En realidad, el mundo no está, ni mucho menos, tan unido como ellos quieren
hacer creer. Por mucha tinta que se haya vertido sobre un nuevo mundo conectado,
donde la información, las ideas, el dinero y las personas pueden moverse por
el planeta más rápido que nunca, sólo una parte de lo que consideramos globalización
existe en realidad. Si se observa con atención cómo interactúan las empresas,
las personas y los Estados, se aprecia un mundo que sólo está comenzando a darse
cuenta del potencial de la verdadera integración global. Y lo que los defensores
de la globalización no quieren decir es que el futuro de ésta es más frágil
de lo que sabemos.

 

INVERSIONES CON FRONTERAS
El puñado de ciudades que domina la actividad financiera (Frankfurt,
Hong Kong, Londres y Nueva York) se encuentra en plena integración global moderna,
lo que quiere decir que todas están relativamente bien conectadas entre sí.
Sin embargo, las cifras muestran que existe una extrema conexión en el ámbito
local, pero no un mundo plano. ¿Qué revelan esas estadísticas? La mayor
parte de las actividades económicas que podrían llevarse a cabo, bien dentro
de las fronteras o bien a través de ellas, siguen bastante concentradas en el
plano nacional.

Uno de los mantras favoritos de los defensores de la globalización
consiste en que “las inversiones no conocen fronteras”. Pero ¿qué porcentaje
de la inversión total mundial realizan las empresas fuera de sus países de origen?
El total del capital global que se genera a partir de la inversión directa extranjera
(IDE) ha sido menor del 10% durante los últimos tres años de los que se disponen
datos (2003-2005). En otras palabras, más del 90% de las inversiones fijas de
todo el planeta siguen siendo nacionales. Y aunque las olas de fusiones pueden
elevar la proporción, ésta nunca ha alcanzado el 20%. En un entorno globalizado
a la perfección, cabría esperar que ese porcentaje fuese muy superior (en torno
a un 90%, según mis cálculos). Y la IDE no es un ejemplo raro ni poco representativo.
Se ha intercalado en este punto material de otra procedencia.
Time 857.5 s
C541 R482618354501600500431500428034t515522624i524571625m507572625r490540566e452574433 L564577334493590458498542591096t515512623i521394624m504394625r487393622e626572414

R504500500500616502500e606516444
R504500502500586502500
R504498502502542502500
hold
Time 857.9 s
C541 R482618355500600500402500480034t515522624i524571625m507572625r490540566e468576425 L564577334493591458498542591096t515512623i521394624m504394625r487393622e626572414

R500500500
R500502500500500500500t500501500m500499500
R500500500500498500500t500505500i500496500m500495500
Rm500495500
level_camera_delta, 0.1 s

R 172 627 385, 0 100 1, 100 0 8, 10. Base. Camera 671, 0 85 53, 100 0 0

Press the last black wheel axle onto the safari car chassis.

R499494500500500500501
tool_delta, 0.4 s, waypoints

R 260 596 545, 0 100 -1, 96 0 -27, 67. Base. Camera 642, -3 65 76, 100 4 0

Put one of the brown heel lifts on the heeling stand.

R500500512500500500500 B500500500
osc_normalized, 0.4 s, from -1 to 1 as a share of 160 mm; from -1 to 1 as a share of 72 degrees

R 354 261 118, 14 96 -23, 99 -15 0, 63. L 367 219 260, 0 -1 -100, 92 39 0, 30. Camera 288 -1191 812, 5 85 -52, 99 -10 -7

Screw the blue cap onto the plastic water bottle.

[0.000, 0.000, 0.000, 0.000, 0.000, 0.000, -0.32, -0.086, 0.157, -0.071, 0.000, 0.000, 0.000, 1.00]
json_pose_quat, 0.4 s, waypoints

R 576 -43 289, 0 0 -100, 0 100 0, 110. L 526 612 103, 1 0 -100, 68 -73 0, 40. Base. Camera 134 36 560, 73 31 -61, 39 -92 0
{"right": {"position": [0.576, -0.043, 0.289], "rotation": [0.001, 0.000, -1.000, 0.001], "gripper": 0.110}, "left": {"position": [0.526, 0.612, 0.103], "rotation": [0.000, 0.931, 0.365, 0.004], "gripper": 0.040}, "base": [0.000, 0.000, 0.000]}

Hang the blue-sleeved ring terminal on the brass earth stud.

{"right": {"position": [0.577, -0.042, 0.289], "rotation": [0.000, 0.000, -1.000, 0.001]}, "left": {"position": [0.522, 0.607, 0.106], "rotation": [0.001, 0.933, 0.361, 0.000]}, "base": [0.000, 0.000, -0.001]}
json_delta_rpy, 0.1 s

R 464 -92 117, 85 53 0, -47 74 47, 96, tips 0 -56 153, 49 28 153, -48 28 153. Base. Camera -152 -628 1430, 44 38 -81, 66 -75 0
Como indica el cuadro, tanto los niveles de internacionalización de las migraciones
como las llamadas telefónicas, la investigación
y la educación en materia
de gestión, las donaciones
privadas con fines benéficos,
las patentes, las inversiones
en cartera y el comercio
se aproximan mucho
más al 10% del PIB que al
100%. La gran excepción
en términos absolutos, la
ratio entre el comercio y el
PIB que figura en la parte
inferior del gráfico, retrocede
en la mayor parte de su
trayectoria hasta el 20% si
se realizan ajustes para ciertos
tipos de cómputo doble.
Así que si alguien me pregunta
por el nivel de internacionalización
de alguna
actividad de la que no tuviera
datos concretos, diría que
se acerca mucho más al
10% (la media para las
nueve categorías del cuadro)
que al 100%. A esto es
a lo que denomino la
“suposición del 10%”.

En términos más generales, estos y otros datos sobre la integración a través
de las fronteras revelan un mundo semiglobalizado, en el que no pueden pasarse
por alto ni los puentes ni las barreras entre los países. Desde esta perspectiva,
lo más sorprendente de diversas obras sobre la globalización reside en su grado
de exageración. En resumen, la internacionalización es hoy menor de lo que sus
partidarios quieren dar a entender.

UNA FÉRREA DEFENSA NACIONAL
Si uno cree las visiones más extremas de los triunfalistas, esperaría
encontrarse en un mundo en el que las fronteras nacionales son irrelevantes
y los ciudadanos se consideran miembros de entidades políticas cada vez más
extensas. Es cierto que la tecnología de la información ha mejorado de manera
espectacular durante los últimos cien años. El precio de una llamada de tres
minutos de Nueva York a Londres bajó de 350 dólares en 1930 a unos 40 centavos
en 1999, y se acerca a cero en el caso de la telefonía por Internet. Y la Red
es sólo una de las muchas formas nuevas de conectarse que han experimentado
un progreso más rápido que el servicio de telefonía antiguo. Este ritmo ha inspirado
declaraciones entusiastas sobre la marcha de la integración global, pero una
cosa es prever esos cambios y otra muy distinta, afirmar que la bajada de los
costes de las comunicaciones eliminará los efectos de la distancia. Los obstáculos
en las fronteras han disminuido de forma significativa, pero no han desaparecido.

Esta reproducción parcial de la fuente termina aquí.